Non-cable Internet providers favor higher-income areas in targeting high-speed deployments, according to a new study of Internet speeds and income from the Center for Public Integrity.
“That leaves tens of millions of Americans with the choice of either purchasing an expensive connection from the only provider in their area, typically a cable company, or just doing the best they can with slower speeds,” wrote the Center for Public Integrity in a blog post about the research.
Internet Speeds and Income
Non-cable Internet providers studied in the research about Internet speeds and income included AT&T, CenturyLink, Frontier and Verizon. Researchers looked at broadband availability by speed within providers’ service areas and graphed availability of various speeds by the average income level within a community.
Frontier favors its wealthy communities “more than most,” researchers wrote. The researchers noted that the company offers high-speed broadband supporting downstream data rates of 25 Mbps or greater to 38% of people in areas where average income exceeds $80,694. But in areas where the average income is less than $34,783, less than 11% of residents have 25 Mbps downstream service available to them.
Although the discrepancy is not so severe with the other three carriers, the same pattern exists, according to the Center for Public Integrity research.
The researchers argue that cable companies “offer the same fast speeds to almost every community they serve, in part because of franchise agreements with local governments.”
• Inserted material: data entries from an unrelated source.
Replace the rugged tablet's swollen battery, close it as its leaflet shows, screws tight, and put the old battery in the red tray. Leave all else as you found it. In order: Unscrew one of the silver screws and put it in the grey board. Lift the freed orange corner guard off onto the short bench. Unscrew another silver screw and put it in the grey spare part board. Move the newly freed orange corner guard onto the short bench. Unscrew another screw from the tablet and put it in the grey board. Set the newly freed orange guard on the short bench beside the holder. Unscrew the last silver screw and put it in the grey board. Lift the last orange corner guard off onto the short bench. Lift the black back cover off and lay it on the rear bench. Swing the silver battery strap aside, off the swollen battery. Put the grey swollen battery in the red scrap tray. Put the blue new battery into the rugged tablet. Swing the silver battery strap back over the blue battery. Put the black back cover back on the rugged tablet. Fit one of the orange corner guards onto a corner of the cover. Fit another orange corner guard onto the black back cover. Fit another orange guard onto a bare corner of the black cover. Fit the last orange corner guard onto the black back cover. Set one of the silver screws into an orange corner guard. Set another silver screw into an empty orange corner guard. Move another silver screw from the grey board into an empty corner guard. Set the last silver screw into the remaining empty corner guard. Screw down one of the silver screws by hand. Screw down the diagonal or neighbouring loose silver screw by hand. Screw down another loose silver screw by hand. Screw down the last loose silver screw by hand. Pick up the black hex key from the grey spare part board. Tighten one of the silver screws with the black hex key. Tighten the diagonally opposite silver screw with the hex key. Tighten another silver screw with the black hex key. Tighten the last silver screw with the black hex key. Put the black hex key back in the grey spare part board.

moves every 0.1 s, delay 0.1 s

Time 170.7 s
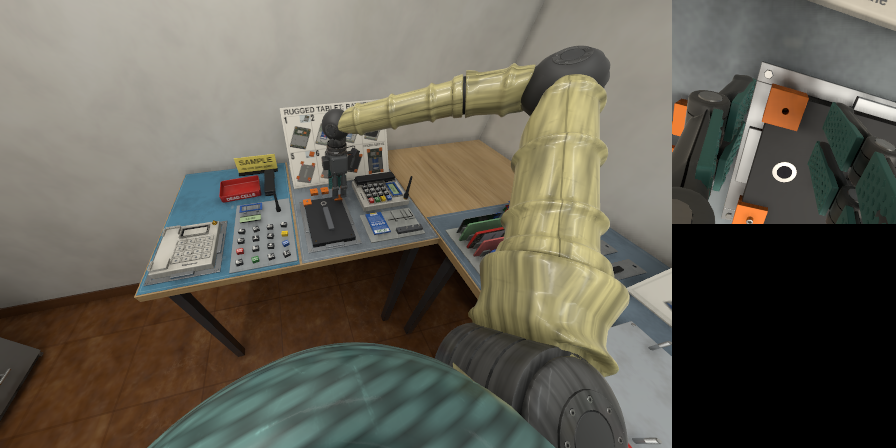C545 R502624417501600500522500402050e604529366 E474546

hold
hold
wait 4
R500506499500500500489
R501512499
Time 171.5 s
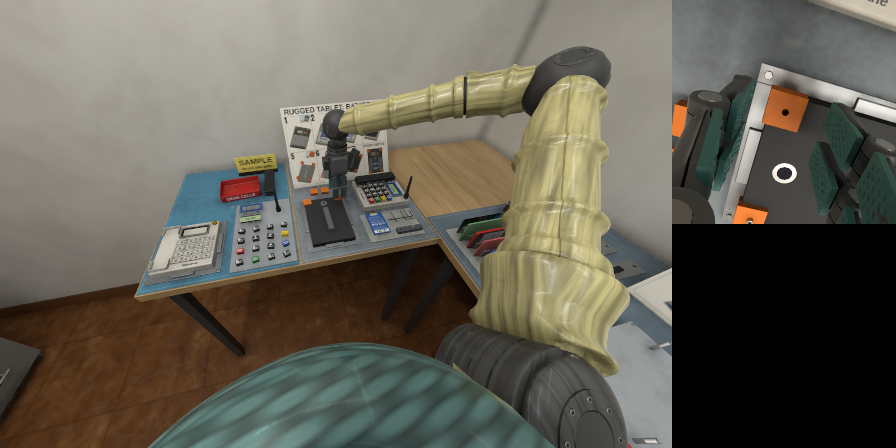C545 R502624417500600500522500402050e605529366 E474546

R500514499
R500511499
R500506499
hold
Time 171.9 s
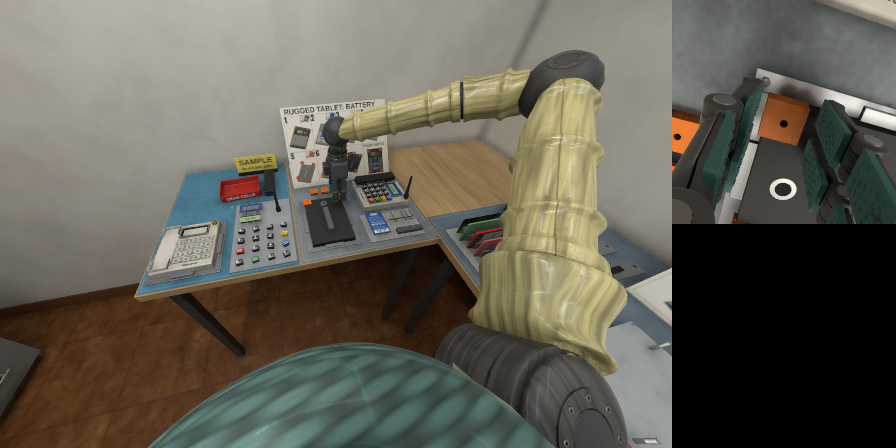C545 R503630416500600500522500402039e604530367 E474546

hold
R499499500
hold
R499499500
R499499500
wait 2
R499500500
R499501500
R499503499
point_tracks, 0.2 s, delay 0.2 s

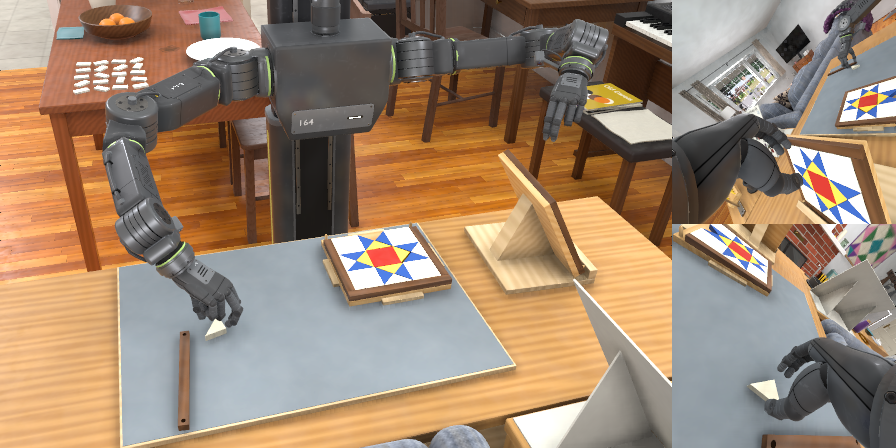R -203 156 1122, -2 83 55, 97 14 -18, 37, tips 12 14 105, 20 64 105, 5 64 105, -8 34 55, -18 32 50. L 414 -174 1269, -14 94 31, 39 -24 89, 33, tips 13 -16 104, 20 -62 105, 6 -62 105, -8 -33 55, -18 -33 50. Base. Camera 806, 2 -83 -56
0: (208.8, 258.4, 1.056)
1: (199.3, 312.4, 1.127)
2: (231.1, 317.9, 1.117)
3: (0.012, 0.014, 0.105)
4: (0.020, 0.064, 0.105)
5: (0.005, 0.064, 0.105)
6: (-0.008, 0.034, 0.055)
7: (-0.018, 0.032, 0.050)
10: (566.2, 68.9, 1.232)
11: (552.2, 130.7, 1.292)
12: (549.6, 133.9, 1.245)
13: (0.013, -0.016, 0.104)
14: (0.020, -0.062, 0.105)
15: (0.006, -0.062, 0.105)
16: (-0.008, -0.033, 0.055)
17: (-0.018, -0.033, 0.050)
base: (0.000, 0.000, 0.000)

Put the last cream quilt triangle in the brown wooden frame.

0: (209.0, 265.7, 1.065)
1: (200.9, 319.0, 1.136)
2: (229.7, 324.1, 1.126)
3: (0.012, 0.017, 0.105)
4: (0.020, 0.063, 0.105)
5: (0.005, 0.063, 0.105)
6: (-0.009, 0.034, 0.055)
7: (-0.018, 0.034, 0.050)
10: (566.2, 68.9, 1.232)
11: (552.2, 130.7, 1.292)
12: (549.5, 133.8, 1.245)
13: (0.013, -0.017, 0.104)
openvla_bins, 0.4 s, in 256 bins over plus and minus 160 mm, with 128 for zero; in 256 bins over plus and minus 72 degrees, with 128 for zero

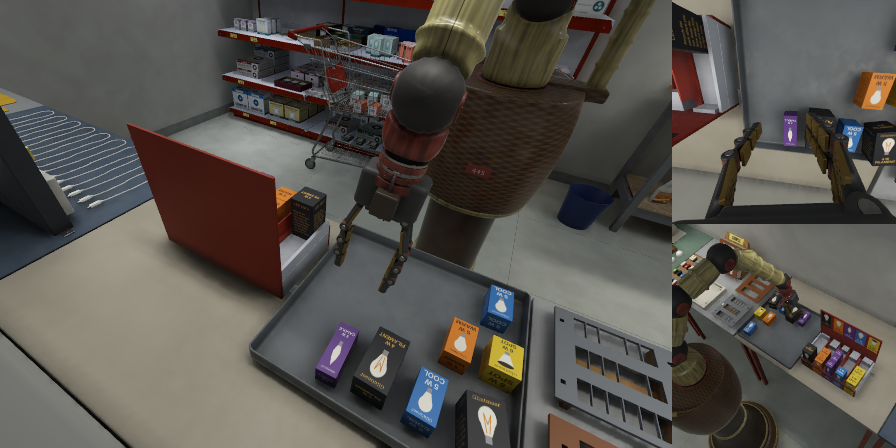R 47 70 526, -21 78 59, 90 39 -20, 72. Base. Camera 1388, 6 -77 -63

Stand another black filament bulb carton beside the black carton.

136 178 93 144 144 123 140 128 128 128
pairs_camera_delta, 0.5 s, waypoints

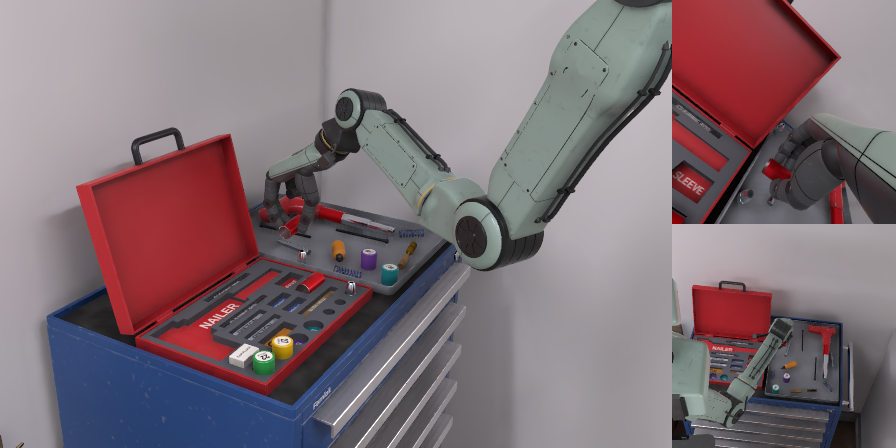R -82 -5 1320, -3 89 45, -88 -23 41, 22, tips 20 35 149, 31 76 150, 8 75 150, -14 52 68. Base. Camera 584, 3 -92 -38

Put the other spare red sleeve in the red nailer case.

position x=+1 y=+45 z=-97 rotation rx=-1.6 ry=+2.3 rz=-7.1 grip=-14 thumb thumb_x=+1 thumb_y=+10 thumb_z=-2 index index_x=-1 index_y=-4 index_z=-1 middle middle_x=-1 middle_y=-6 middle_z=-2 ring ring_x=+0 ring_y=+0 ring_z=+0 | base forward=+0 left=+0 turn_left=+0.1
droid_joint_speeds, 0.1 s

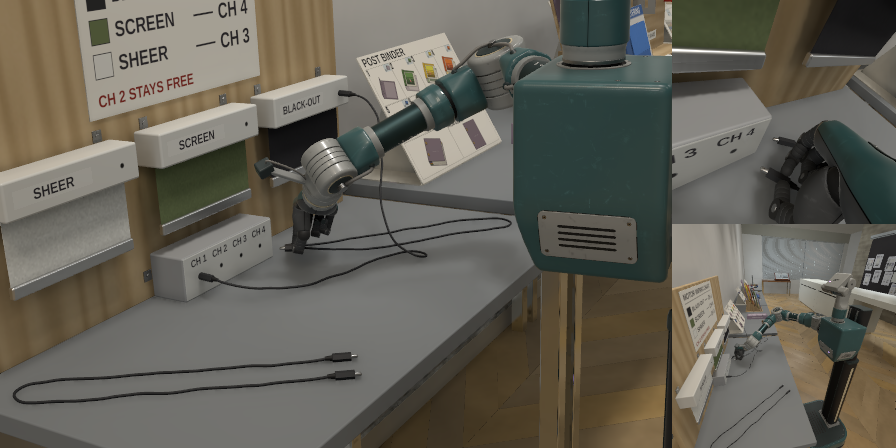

It’s worth noting that this phenomenon is also driven, in part, by technology. Upgrading the data rates for a cable system typically entails swapping out electronics at the headend and doesn’t usually require installing additional fiber between the headend and the customer. In other words, upgrading a cable system, by definition, will usually mean making higher-speed service available to everyone on that system.
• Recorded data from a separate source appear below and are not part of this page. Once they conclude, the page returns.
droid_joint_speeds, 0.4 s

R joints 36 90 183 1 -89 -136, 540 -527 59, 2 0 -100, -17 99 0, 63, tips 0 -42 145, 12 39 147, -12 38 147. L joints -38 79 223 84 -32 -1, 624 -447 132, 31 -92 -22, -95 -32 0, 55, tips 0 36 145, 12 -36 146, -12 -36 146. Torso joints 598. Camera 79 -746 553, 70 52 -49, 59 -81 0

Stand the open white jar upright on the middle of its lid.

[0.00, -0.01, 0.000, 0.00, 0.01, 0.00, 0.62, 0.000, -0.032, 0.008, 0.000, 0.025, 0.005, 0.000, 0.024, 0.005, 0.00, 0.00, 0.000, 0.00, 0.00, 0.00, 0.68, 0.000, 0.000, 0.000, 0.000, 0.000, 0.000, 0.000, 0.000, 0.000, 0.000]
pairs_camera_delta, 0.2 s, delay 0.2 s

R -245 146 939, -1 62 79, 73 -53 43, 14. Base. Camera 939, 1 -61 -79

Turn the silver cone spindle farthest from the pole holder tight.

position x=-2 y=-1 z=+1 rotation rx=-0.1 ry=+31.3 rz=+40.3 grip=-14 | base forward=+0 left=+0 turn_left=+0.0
The Center for Public Integrity researchers note in the blog post that previous research from the center showed that cable companies may avoid lower-income or hard-to-reach areas if agreements give them the option to do so. But what the researchers may be saying is that the cable companies will avoid deploying service at all to certain areas if allowed to make that choice.
Why service providers would tend to avoid lower-income areas is not difficult to fathom. They undoubtedly perceive that they can make more money in wealthier areas – and perhaps in some lower-income areas, it may be challenging for a service provider to break even on a network upgrade.
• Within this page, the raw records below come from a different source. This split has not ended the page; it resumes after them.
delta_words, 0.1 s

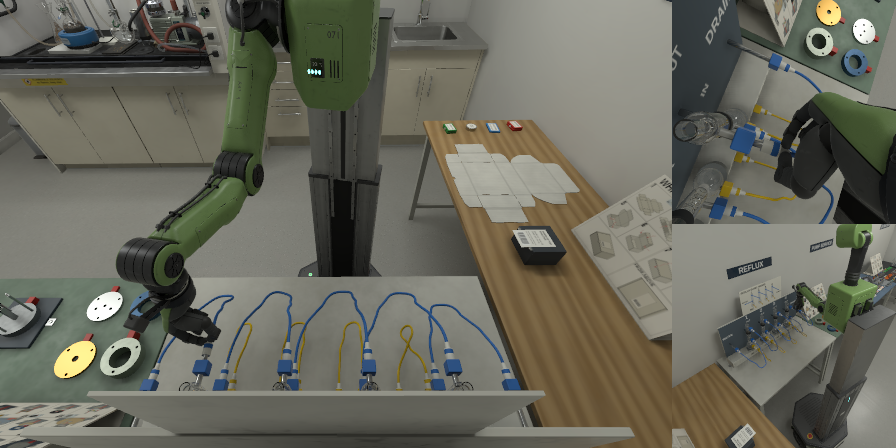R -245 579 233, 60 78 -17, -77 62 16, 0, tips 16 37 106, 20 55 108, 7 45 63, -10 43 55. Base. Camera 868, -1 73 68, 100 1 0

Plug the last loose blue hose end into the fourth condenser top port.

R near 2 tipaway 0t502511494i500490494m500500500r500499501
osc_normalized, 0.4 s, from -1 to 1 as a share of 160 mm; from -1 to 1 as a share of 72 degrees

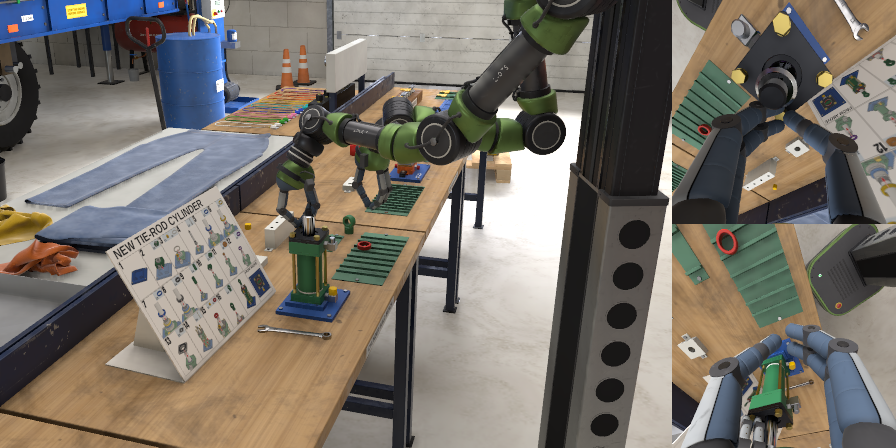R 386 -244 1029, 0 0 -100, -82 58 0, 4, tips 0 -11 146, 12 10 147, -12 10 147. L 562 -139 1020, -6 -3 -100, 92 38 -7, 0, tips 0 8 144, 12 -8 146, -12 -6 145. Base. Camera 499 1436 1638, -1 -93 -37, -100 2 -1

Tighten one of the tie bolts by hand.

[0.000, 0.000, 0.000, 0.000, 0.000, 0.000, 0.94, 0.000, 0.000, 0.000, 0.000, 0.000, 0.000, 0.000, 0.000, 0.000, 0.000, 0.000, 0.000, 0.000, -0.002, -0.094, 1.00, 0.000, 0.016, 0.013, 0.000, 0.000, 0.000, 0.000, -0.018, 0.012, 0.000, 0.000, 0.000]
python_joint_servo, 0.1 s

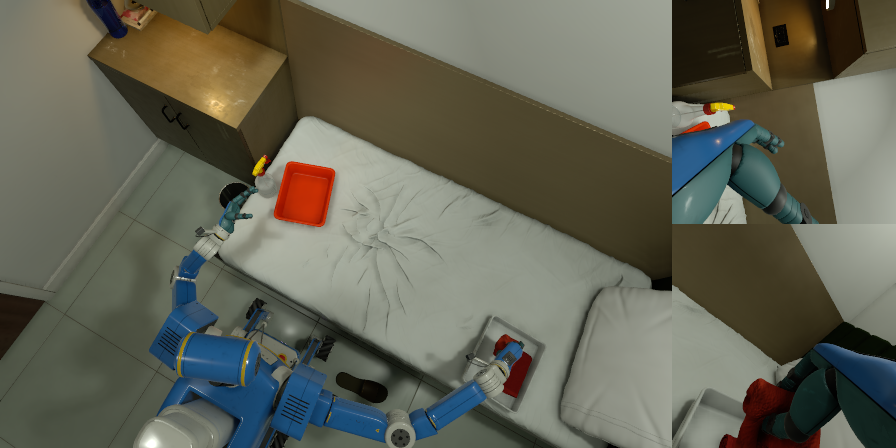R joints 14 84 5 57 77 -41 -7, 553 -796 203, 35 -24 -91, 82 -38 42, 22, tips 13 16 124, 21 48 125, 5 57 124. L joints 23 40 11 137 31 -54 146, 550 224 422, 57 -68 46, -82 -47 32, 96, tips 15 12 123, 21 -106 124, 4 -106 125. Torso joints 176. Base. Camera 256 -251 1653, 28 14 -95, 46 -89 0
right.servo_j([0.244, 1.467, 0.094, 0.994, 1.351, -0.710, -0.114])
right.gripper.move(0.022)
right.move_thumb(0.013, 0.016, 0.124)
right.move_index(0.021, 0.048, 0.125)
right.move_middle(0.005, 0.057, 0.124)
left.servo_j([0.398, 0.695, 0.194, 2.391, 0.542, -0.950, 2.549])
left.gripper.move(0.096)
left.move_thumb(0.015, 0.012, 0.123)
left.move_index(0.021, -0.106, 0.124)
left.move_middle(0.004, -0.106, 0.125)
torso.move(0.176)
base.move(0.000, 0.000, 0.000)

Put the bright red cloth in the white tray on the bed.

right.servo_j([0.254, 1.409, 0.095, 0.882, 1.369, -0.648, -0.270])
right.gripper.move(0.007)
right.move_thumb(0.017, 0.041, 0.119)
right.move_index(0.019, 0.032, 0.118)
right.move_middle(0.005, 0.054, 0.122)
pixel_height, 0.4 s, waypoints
The Center for Public Integrity research blog post doesn’t advocate any particular strategy for compelling noncable Internet providers to deploy higher-speed Internet service.
They do note that reforms to the Lifeline program could lead to faster Internet speeds for lower-income families, although they do not delve into details on that. That program is targeting speeds of 10 Mbps downstream and would provide $9.25 monthly toward the cost of broadband service for low-income users, which would appear to be a step in the right direction.
The blog post also hints at another option that might be available to regulators. The researchers note that AT&T had to commit to deploying high-speed broadband to a specific number of locations in order to gain regulatory approval of its DirecTV purchase, but was not required to include service to lower-income areas. Potentially the next time regulators impose merger conditions, they could consider including such a requirement.
It’s also worth noting, though, that policymakers actually seem to be moving away from imposing requirements to serve low-income areas. Google chose Kansas City for a gigabit deployment, in part, because local authorities allowed the company to build only where it saw sufficient demand. And other cities are adopting a similar approach as they seek to lure service providers into deploying high-speed broadband in at least a portion of their communities.